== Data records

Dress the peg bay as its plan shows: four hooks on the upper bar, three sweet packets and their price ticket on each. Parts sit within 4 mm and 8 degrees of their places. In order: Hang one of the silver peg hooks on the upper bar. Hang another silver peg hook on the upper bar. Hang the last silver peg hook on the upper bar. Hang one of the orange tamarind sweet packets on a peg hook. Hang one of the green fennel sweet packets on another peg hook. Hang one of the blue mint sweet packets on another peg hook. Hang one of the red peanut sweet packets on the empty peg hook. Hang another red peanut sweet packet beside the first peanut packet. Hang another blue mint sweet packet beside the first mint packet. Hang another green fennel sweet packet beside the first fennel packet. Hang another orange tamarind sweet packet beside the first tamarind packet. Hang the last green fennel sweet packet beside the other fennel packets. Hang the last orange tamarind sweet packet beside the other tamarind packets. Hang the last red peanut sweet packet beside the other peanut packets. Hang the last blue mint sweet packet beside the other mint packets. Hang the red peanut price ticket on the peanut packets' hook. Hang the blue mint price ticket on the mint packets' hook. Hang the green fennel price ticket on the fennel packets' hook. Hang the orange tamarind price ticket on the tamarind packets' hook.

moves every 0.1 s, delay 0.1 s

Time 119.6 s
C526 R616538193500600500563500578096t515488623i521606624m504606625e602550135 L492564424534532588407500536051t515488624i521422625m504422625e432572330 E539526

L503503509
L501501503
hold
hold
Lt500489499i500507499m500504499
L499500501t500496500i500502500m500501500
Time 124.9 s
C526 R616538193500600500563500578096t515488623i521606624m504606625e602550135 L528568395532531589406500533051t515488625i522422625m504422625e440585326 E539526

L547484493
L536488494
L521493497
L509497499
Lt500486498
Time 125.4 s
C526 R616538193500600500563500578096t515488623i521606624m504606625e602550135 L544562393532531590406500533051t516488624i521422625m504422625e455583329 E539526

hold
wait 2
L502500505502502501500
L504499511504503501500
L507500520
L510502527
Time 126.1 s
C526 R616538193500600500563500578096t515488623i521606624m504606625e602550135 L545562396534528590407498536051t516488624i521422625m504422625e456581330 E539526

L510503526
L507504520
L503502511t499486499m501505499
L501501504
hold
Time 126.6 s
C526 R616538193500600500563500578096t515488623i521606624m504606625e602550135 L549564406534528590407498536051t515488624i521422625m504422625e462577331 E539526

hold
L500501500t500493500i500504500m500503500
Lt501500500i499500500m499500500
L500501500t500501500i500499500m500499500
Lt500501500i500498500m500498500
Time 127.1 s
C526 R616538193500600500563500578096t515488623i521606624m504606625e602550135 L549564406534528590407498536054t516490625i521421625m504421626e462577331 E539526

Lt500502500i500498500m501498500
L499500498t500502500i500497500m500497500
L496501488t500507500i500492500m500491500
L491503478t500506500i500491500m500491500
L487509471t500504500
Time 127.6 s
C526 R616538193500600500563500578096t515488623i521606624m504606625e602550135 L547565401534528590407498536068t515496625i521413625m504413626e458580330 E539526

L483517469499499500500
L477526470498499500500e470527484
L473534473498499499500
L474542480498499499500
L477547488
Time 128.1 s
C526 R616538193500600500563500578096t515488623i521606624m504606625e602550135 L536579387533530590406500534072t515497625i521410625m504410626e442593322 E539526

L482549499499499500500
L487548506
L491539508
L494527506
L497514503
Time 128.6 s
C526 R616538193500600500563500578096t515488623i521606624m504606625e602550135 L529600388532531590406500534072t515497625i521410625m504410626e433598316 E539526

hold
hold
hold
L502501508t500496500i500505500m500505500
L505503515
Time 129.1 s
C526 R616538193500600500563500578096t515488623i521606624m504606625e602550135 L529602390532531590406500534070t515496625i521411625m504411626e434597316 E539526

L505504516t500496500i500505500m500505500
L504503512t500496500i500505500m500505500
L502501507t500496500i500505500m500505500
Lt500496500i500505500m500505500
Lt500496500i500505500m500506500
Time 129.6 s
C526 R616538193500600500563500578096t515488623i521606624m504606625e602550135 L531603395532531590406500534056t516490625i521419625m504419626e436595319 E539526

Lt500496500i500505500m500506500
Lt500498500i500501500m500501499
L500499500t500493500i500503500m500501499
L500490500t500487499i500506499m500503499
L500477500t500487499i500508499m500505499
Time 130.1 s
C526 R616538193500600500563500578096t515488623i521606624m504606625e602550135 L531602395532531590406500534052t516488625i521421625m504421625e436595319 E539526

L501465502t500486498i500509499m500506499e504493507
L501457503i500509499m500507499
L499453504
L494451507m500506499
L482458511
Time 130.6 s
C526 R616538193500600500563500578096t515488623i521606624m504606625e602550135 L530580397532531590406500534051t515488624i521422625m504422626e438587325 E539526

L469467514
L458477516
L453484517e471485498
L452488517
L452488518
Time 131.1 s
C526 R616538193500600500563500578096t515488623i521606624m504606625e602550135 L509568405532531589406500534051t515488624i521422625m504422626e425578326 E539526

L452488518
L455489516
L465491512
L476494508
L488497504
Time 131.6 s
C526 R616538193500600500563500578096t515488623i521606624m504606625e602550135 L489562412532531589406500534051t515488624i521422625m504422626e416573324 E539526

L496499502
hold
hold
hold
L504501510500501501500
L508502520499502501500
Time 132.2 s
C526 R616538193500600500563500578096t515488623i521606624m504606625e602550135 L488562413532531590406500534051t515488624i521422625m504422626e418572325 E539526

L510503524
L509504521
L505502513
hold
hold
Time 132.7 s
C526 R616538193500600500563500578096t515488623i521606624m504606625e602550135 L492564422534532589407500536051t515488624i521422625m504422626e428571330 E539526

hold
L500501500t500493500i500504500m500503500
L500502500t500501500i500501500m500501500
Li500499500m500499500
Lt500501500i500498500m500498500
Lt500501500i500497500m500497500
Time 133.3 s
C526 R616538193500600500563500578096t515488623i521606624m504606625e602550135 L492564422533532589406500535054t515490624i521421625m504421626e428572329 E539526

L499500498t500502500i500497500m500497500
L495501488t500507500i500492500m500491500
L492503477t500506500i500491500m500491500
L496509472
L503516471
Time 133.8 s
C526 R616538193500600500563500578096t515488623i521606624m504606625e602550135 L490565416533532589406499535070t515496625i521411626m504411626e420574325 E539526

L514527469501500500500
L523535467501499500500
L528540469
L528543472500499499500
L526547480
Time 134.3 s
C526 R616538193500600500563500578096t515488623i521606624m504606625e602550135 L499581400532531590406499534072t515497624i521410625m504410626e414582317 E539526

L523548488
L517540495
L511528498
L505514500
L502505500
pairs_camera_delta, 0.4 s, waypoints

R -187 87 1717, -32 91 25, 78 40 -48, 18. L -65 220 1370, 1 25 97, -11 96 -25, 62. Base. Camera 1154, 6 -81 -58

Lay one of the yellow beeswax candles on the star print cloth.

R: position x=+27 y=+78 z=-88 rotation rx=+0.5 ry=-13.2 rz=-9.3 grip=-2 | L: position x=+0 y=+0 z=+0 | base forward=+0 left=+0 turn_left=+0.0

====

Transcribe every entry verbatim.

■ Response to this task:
Dress the peg bay as its plan shows: four hooks on the upper bar, three sweet packets and their price ticket on each. Parts sit within 4 mm and 8 degrees of their places. In order: Hang one of the silver peg hooks on the upper bar. Hang another silver peg hook on the upper bar. Hang the last silver peg hook on the upper bar. Hang one of the orange tamarind sweet packets on a peg hook. Hang one of the green fennel sweet packets on another peg hook. Hang one of the blue mint sweet packets on another peg hook. Hang one of the red peanut sweet packets on the empty peg hook. Hang another red peanut sweet packet beside the first peanut packet. Hang another blue mint sweet packet beside the first mint packet. Hang another green fennel sweet packet beside the first fennel packet. Hang another orange tamarind sweet packet beside the first tamarind packet. Hang the last green fennel sweet packet beside the other fennel packets. Hang the last orange tamarind sweet packet beside the other tamarind packets. Hang the last red peanut sweet packet beside the other peanut packets. Hang the last blue mint sweet packet beside the other mint packets. Hang the red peanut price ticket on the peanut packets' hook. Hang the blue mint price ticket on the mint packets' hook. Hang the green fennel price ticket on the fennel packets' hook. Hang the orange tamarind price ticket on the tamarind packets' hook.

moves every 0.1 s, delay 0.1 s

Time 119.6 s
C526 R616538193500600500563500578096t515488623i521606624m504606625e602550135 L492564424534532588407500536051t515488624i521422625m504422625e432572330 E539526

L503503509
L501501503
hold
hold
Lt500489499i500507499m500504499
L499500501t500496500i500502500m500501500
Time 124.9 s
C526 R616538193500600500563500578096t515488623i521606624m504606625e602550135 L528568395532531589406500533051t515488625i522422625m504422625e440585326 E539526

L547484493
L536488494
L521493497
L509497499
Lt500486498
Time 125.4 s
C526 R616538193500600500563500578096t515488623i521606624m504606625e602550135 L544562393532531590406500533051t516488624i521422625m504422625e455583329 E539526

hold
wait 2
L502500505502502501500
L504499511504503501500
L507500520
L510502527
Time 126.1 s
C526 R616538193500600500563500578096t515488623i521606624m504606625e602550135 L545562396534528590407498536051t516488624i521422625m504422625e456581330 E539526

L510503526
L507504520
L503502511t499486499m501505499
L501501504
hold
Time 126.6 s
C526 R616538193500600500563500578096t515488623i521606624m504606625e602550135 L549564406534528590407498536051t515488624i521422625m504422625e462577331 E539526

hold
L500501500t500493500i500504500m500503500
Lt501500500i499500500m499500500
L500501500t500501500i500499500m500499500
Lt500501500i500498500m500498500
Time 127.1 s
C526 R616538193500600500563500578096t515488623i521606624m504606625e602550135 L549564406534528590407498536054t516490625i521421625m504421626e462577331 E539526

Lt500502500i500498500m501498500
L499500498t500502500i500497500m500497500
L496501488t500507500i500492500m500491500
L491503478t500506500i500491500m500491500
L487509471t500504500
Time 127.6 s
C526 R616538193500600500563500578096t515488623i521606624m504606625e602550135 L547565401534528590407498536068t515496625i521413625m504413626e458580330 E539526

L483517469499499500500
L477526470498499500500e470527484
L473534473498499499500
L474542480498499499500
L477547488
Time 128.1 s
C526 R616538193500600500563500578096t515488623i521606624m504606625e602550135 L536579387533530590406500534072t515497625i521410625m504410626e442593322 E539526

L482549499499499500500
L487548506
L491539508
L494527506
L497514503
Time 128.6 s
C526 R616538193500600500563500578096t515488623i521606624m504606625e602550135 L529600388532531590406500534072t515497625i521410625m504410626e433598316 E539526

hold
hold
hold
L502501508t500496500i500505500m500505500
L505503515
Time 129.1 s
C526 R616538193500600500563500578096t515488623i521606624m504606625e602550135 L529602390532531590406500534070t515496625i521411625m504411626e434597316 E539526

L505504516t500496500i500505500m500505500
L504503512t500496500i500505500m500505500
L502501507t500496500i500505500m500505500
Lt500496500i500505500m500505500
Lt500496500i500505500m500506500
Time 129.6 s
C526 R616538193500600500563500578096t515488623i521606624m504606625e602550135 L531603395532531590406500534056t516490625i521419625m504419626e436595319 E539526

Lt500496500i500505500m500506500
Lt500498500i500501500m500501499
L500499500t500493500i500503500m500501499
L500490500t500487499i500506499m500503499
L500477500t500487499i500508499m500505499
Time 130.1 s
C526 R616538193500600500563500578096t515488623i521606624m504606625e602550135 L531602395532531590406500534052t516488625i521421625m504421625e436595319 E539526

L501465502t500486498i500509499m500506499e504493507
L501457503i500509499m500507499
L499453504
L494451507m500506499
L482458511
Time 130.6 s
C526 R616538193500600500563500578096t515488623i521606624m504606625e602550135 L530580397532531590406500534051t515488624i521422625m504422626e438587325 E539526

L469467514
L458477516
L453484517e471485498
L452488517
L452488518
Time 131.1 s
C526 R616538193500600500563500578096t515488623i521606624m504606625e602550135 L509568405532531589406500534051t515488624i521422625m504422626e425578326 E539526

L452488518
L455489516
L465491512
L476494508
L488497504
Time 131.6 s
C526 R616538193500600500563500578096t515488623i521606624m504606625e602550135 L489562412532531589406500534051t515488624i521422625m504422626e416573324 E539526

L496499502
hold
hold
hold
L504501510500501501500
L508502520499502501500
Time 132.2 s
C526 R616538193500600500563500578096t515488623i521606624m504606625e602550135 L488562413532531590406500534051t515488624i521422625m504422626e418572325 E539526

L510503524
L509504521
L505502513
hold
hold
Time 132.7 s
C526 R616538193500600500563500578096t515488623i521606624m504606625e602550135 L492564422534532589407500536051t515488624i521422625m504422626e428571330 E539526

hold
L500501500t500493500i500504500m500503500
L500502500t500501500i500501500m500501500
Li500499500m500499500
Lt500501500i500498500m500498500
Lt500501500i500497500m500497500
Time 133.3 s
C526 R616538193500600500563500578096t515488623i521606624m504606625e602550135 L492564422533532589406500535054t515490624i521421625m504421626e428572329 E539526

L499500498t500502500i500497500m500497500
L495501488t500507500i500492500m500491500
L492503477t500506500i500491500m500491500
L496509472
L503516471
Time 133.8 s
C526 R616538193500600500563500578096t515488623i521606624m504606625e602550135 L490565416533532589406499535070t515496625i521411626m504411626e420574325 E539526

L514527469501500500500
L523535467501499500500
L528540469
L528543472500499499500
L526547480
Time 134.3 s
C526 R616538193500600500563500578096t515488623i521606624m504606625e602550135 L499581400532531590406499534072t515497624i521410625m504410626e414582317 E539526

L523548488
L517540495
L511528498
L505514500
L502505500
pairs_camera_delta, 0.4 s, waypoints

R -187 87 1717, -32 91 25, 78 40 -48, 18. L -65 220 1370, 1 25 97, -11 96 -25, 62. Base. Camera 1154, 6 -81 -58

Lay one of the yellow beeswax candles on the star print cloth.

R: position x=+27 y=+78 z=-88 rotation rx=+0.5 ry=-13.2 rz=-9.3 grip=-2 | L: position x=+0 y=+0 z=+0 | base forward=+0 left=+0 turn_left=+0.0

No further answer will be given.